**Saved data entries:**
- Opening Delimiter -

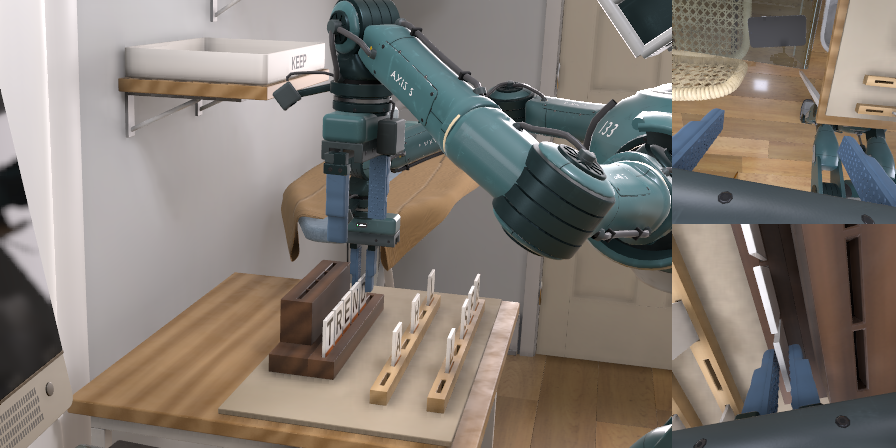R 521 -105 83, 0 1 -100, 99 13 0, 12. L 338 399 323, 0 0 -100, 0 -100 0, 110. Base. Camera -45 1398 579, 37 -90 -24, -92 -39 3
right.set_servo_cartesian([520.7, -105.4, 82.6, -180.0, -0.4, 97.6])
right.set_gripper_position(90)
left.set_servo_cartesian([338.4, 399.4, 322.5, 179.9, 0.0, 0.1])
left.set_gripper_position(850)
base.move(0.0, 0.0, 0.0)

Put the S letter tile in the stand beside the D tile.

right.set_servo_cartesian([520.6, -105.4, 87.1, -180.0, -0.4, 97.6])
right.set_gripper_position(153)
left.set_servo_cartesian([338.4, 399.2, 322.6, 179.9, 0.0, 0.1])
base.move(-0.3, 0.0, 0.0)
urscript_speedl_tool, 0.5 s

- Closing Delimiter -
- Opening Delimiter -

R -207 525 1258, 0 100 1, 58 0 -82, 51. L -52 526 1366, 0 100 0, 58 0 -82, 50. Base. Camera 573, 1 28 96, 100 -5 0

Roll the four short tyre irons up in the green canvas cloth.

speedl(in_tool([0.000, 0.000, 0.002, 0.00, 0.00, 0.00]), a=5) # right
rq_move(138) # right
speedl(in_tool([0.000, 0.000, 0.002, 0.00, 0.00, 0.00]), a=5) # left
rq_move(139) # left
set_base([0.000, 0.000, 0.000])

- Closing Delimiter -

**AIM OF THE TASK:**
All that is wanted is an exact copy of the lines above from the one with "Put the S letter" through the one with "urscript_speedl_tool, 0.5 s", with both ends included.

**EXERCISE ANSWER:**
Put the S letter tile in the stand beside the D tile.

right.set_servo_cartesian([520.6, -105.4, 87.1, -180.0, -0.4, 97.6])
right.set_gripper_position(153)
left.set_servo_cartesian([338.4, 399.2, 322.6, 179.9, 0.0, 0.1])
base.move(-0.3, 0.0, 0.0)
urscript_speedl_tool, 0.5 s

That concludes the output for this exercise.